Fischboedle is a shallow lake in Haut-Rhin, France, in the commune of Metzeral. At an elevation of 794 m, it has a surface area of 0.0005 km². The depth of the lake varies but it is estimated that it is no deeper than 4 m. It is the smallest lake in the Vosges mountains.

== Location ==
The lake lies in the Wormsa Valley near the foot of Hohneck and the Kastelberg. It is crossed by the Wormsabachrunz, which flows into the Wormsabach. Near the lake is the Cascade de la Wormsa.

Fischboedle can be reached on foot from a number of different locations such as Mittlach, it lies on the Sentier de la Wormsa (which is near a part of GR 5).
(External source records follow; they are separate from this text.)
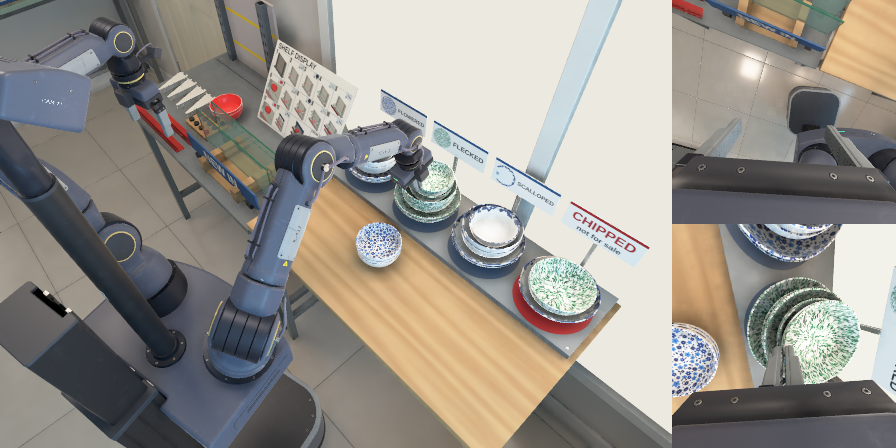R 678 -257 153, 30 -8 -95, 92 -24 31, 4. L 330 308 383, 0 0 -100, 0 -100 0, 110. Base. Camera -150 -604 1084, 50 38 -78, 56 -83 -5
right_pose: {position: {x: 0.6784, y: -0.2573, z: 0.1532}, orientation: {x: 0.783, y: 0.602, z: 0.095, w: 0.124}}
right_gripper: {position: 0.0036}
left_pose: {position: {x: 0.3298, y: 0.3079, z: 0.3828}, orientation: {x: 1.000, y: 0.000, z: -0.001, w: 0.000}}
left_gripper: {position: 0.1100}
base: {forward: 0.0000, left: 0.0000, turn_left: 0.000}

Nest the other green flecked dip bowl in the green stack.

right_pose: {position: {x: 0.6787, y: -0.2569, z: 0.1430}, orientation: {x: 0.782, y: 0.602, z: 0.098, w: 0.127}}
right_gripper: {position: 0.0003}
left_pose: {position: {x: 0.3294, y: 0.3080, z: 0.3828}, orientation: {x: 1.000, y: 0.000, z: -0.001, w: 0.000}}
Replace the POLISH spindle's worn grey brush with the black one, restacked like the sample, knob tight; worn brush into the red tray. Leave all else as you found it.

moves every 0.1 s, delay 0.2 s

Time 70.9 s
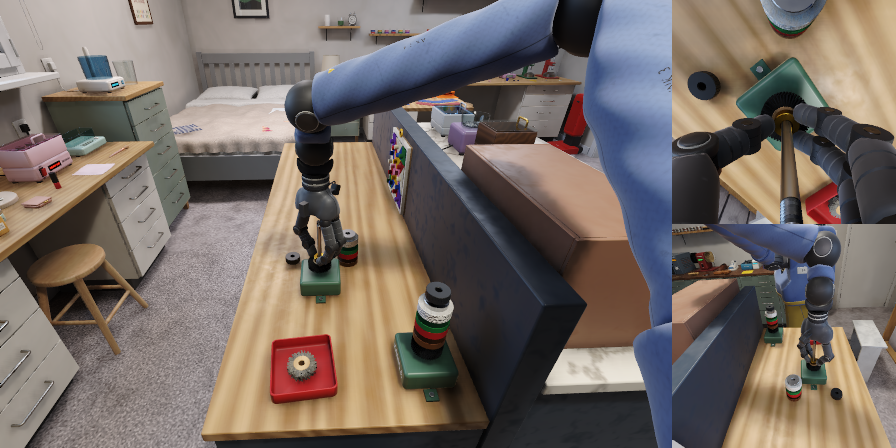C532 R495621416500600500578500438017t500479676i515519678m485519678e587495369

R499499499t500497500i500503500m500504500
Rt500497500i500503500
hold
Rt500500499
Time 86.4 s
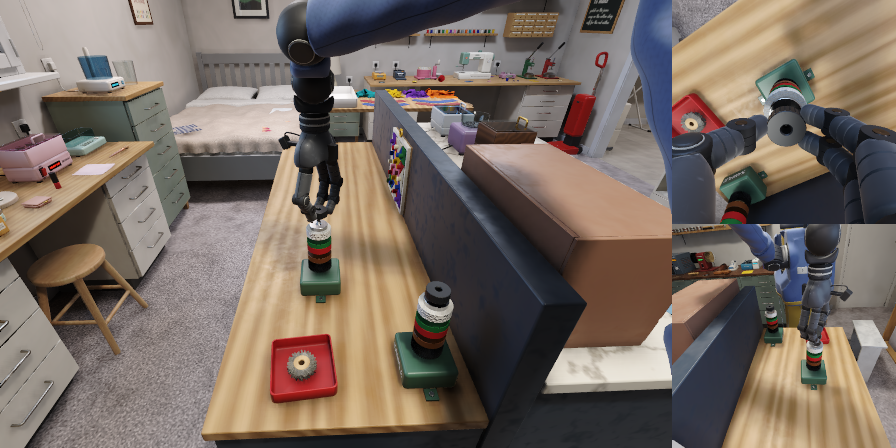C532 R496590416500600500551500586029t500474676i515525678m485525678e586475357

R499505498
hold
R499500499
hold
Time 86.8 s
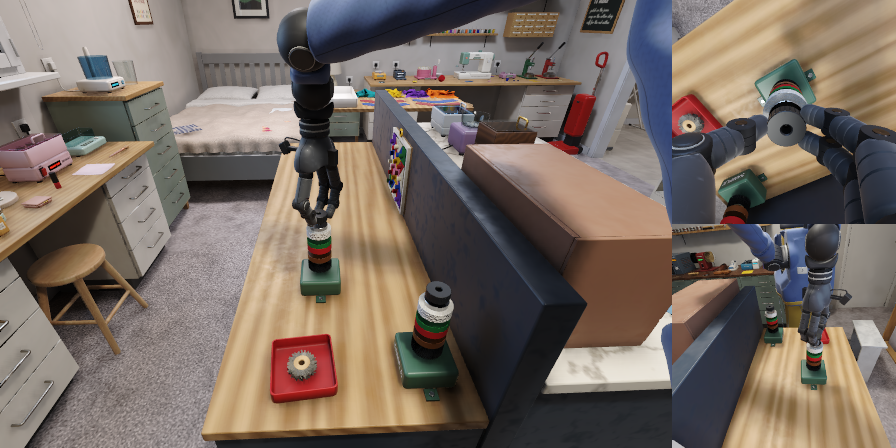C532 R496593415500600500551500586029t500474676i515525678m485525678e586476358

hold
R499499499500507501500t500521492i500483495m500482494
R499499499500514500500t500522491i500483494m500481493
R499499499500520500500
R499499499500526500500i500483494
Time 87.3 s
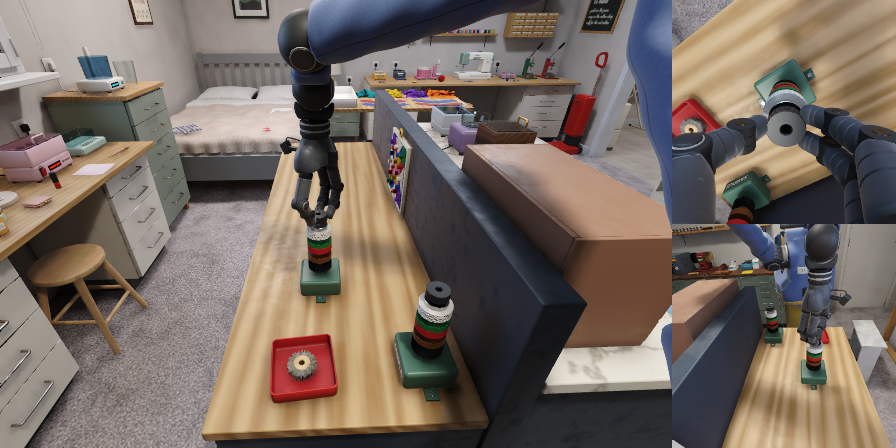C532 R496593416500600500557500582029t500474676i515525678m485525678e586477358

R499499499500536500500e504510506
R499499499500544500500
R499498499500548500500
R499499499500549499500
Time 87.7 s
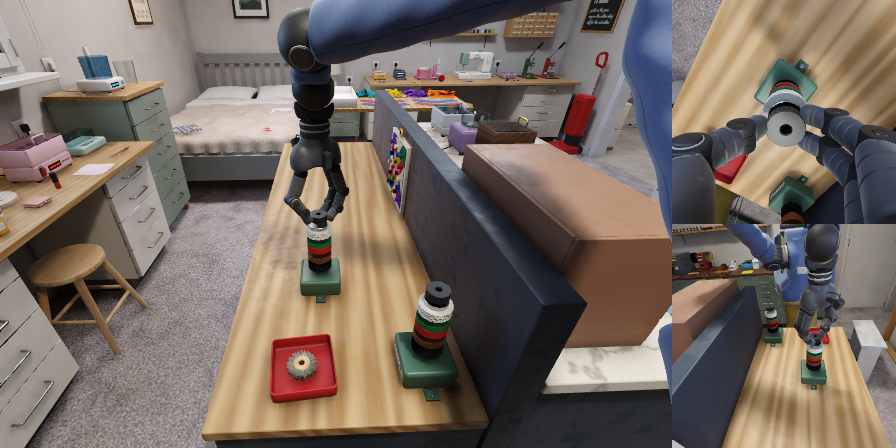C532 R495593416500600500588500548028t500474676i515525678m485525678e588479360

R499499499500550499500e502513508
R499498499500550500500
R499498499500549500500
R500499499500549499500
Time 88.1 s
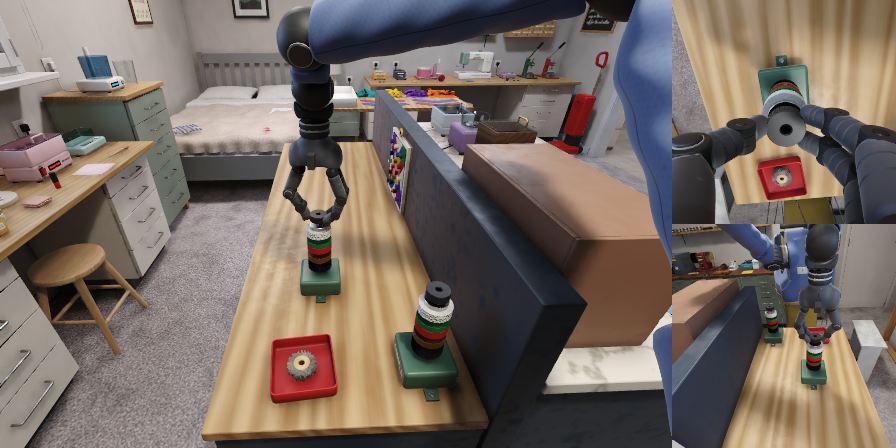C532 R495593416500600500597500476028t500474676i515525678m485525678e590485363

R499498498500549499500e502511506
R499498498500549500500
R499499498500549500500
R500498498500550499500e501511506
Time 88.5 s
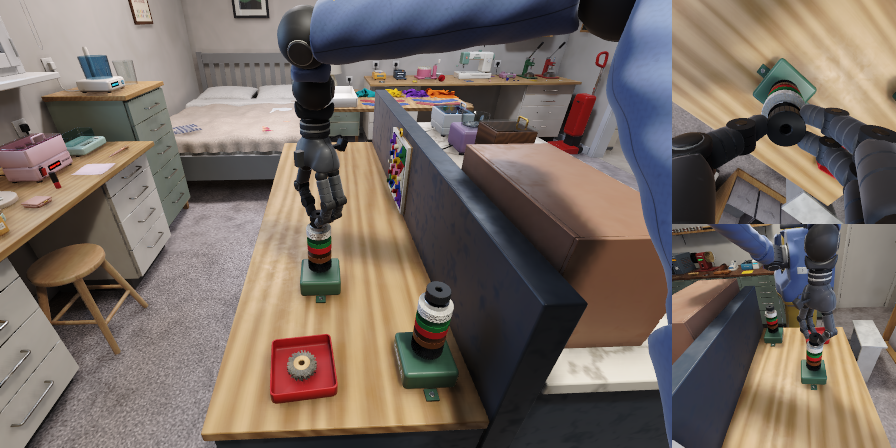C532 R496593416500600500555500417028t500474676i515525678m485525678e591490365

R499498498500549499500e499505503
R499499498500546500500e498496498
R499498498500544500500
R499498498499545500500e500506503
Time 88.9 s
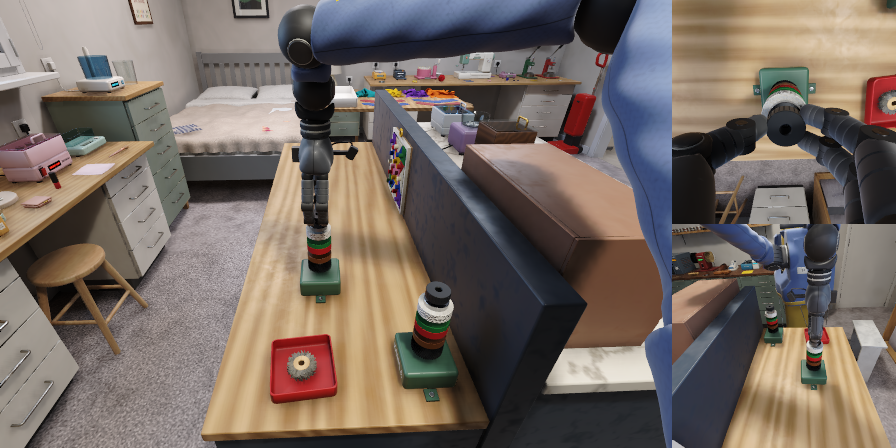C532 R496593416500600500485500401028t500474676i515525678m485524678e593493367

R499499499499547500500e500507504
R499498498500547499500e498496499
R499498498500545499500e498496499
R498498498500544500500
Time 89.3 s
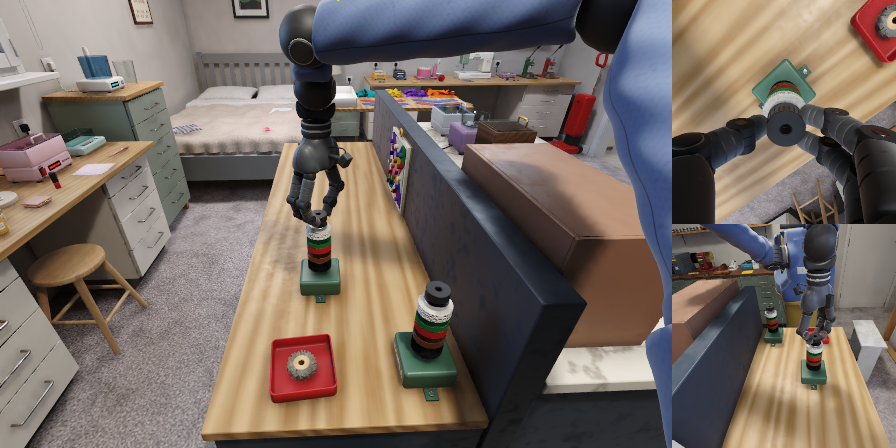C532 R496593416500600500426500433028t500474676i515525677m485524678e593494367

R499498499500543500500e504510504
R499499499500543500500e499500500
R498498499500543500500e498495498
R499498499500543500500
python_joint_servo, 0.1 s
It is near Schiessrothried from where it can be reached on foot. It cannot be reached by vehicles.

Beside the lake is a small shelter called La gloriette du Fischboedle, which was built by Club Vosgien.

== Name ==
The name is German in origin and is probably derived from the use by Jacques Hartmann, who used it as a reservation for trout (fisch is German for fish and bödle, ö is often spelled or changed to oe, is German for bog).

== Fish ==
The lake contains a number of varieties of trout (namely brook trout and river trout) making it a popular spot for anglers who are willing to make the hike.